Direct numerical simulations of stably stratified decaying unforced turbulence

Abstract

In the present paper, the turbulent mixing and structure of decaying stably stratified flows are investigated using direct numerical simulations (DNS). A key quantity for estimating turbulent diapyncal mixing in stably stratified flows is the flux Richardson number Rf (also commonly referred to as the mixing efficiency) which is a measure of the amount of turbulent kinetic energy that is irreversibly converted to background potential energy.
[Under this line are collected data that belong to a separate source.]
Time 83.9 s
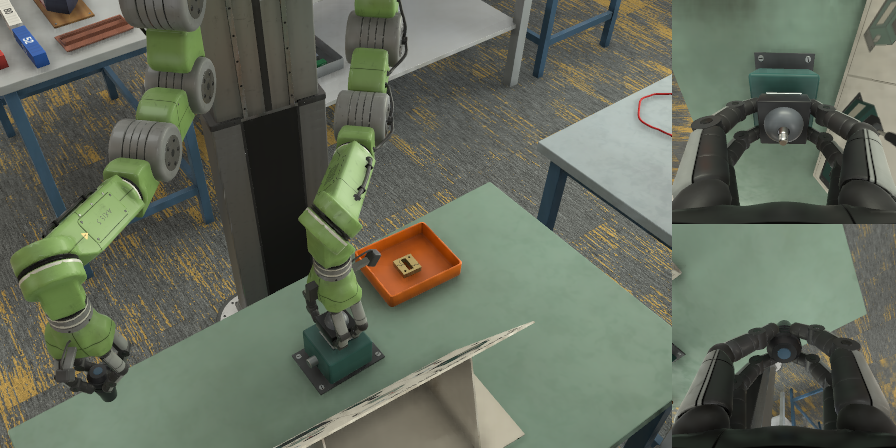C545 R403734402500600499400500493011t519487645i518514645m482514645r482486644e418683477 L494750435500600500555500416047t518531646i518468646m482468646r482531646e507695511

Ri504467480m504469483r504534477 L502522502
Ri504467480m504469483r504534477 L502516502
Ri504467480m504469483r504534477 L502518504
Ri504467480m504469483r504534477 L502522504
Using simulations with varying strengths of density stratification, it is found that when the buoyancy Reynolds number Reb=ϵ/(νN2) (where ϵ is the turbulent kinetic energy dissipation rate, ν is the kinematic viscosity, and N is the Brunt–Väisälä frequency), is less than 10, Rf becomes a property of the fluid as strong buoyancy effects inhibit turbulent mixing and hence Rf is influenced by (molecular) Prandtl number effects. On the other hand, for energetic flows at higher buoyancy Reynolds numbers (i.e. Reb > O(10)), Prandtl number effects diminish, indicating that Rf is a property of the flow. Flow visualization of enstrophy structures show the presence of elongated vortex tubes characteristic of classic isotropic turbulence for weakly stratified flows while ‘pancake-like’ structures emerge for strongly stratified flows.